So by the end of the pregnancy, one of the most amazing things is the mom is going to have about 50% more blood in her body. So you’re not just growing the baby, you’re growing your blood supply, you’re growing your placenta, and the concentrations of many key hormones of the body are going to be near lifetime high levels. So it’s not just the normal kind of fluctuation that you would get in an ovulatory cycle. It’s a really big growth in the concentration of several hormones. So those include cortisol, your stress hormone, and if you’ve ever seen a stress spike in your continuous glucose levels, you probably know that cort tends to drive up blood glucose. So you can keep that in the back of your head as one of the contributing factors to higher blood glucose during pregnancy. You get lifetime high levels of estrogen and progesterone.

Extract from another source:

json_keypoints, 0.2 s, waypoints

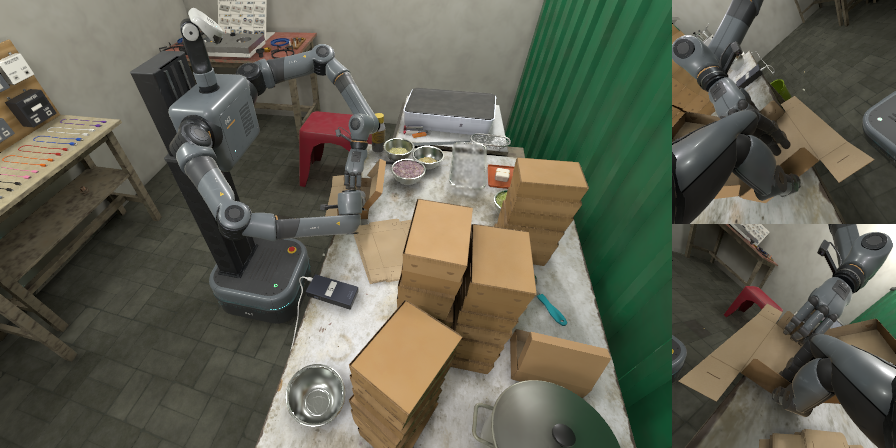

So remember also that estrogen, progesterone combo is something that in a natural, normal ovulatory cycle would be maybe contributing in part to higher blood glucose. So that pattern would continue. And you also get high levels of things like oxytocin, placental lactogen, that we’ll talk a little bit more, and those all together create these changes in blood glucose and insulin. And we’ll talk a lot about elevated insulin and pregnancy and when that happens, and together those combined to contribute to those changes that raise heart rate, raise core body temperature, and even in combination raise skin temperature as well.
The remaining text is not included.